Trust your neighbours: Penalty-based constraints for model calibration
Balamurali Murugesan, Sukesh Adiga, Bingyuan Liu, Hervé Lombaert, Ismail Ben Ayed, Jose Dolz
TL;DR
The paper addresses miscalibrated confidence in segmentation models by highlighting the neglect of spatial structure in pixel-wise calibration. It analyzes Spatially Varying Label Smoothing (SVLS) through a constrained-optimization lens, showing it imposes an implicit surrounding-class constraint via $\boldsymbol{\tau}$ and a KL term, but lacks explicit weighting. The authors propose a principled alternative that enforces equality constraints on the logits with a tunable penalty, $\mathcal{L}_{CE} + \lambda \sum_k |\tau_k - l_k|$, enabling explicit control and the inclusion of arbitrary priors on the logit distribution.
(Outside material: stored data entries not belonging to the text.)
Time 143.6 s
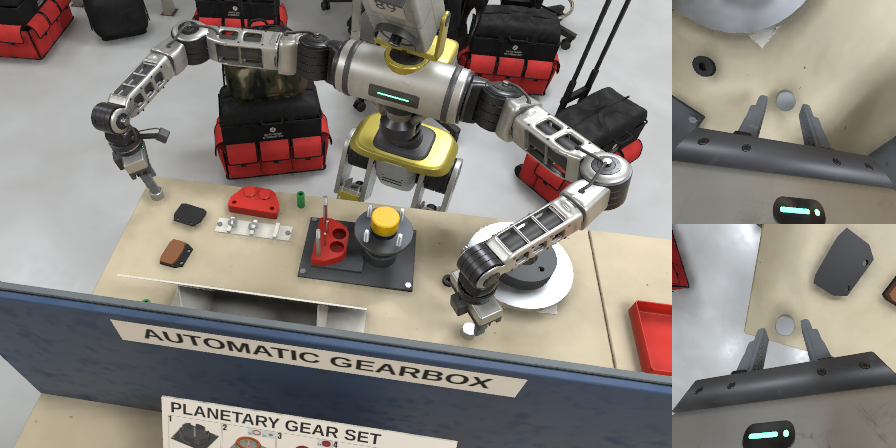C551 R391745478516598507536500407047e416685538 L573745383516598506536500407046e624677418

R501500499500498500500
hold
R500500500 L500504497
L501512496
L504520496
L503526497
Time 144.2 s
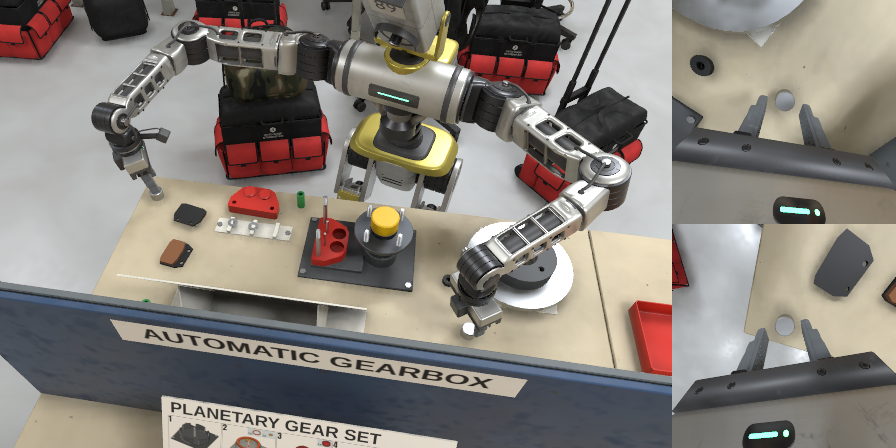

Across medical segmentation benchmarks, the method yields improved segmentation metrics and better-calibrated uncertainty (lower ECE/CECE) with lower logit magnitudes, demonstrating practical impact for safe decision-making in clinical settings.
Abstract
Ensuring reliable confidence scores from deep networks is of pivotal importance in critical decision-making systems, notably in the medical domain. While recent literature on calibrating deep segmentation networks has led to significant progress, their uncertainty is usually modeled by leveraging the information of individual pixels, which disregards the local structure of the object of interest. In particular, only the recent Spatially Varying Label Smoothing (SVLS) approach addresses this issue by softening the pixel label assignments with a discrete spatial Gaussian kernel. In this work, we first present a constrained optimization perspective of SVLS and demonstrate that it enforces an implicit constraint on soft class proportions of surrounding pixels. Furthermore, our analysis shows that SVLS lacks a mechanism to balance the contribution of the constraint with the primary objective, potentially hindering the optimization process. Based on these observations, we propose a principled and simple solution based on equality constraints on the logit values, which enables to control explicitly both the enforced constraint and the weight of the penalty, offering more flexibility. Comprehensive experiments on a variety of well-known segmentation benchmarks demonstrate the superior performance of the proposed approach.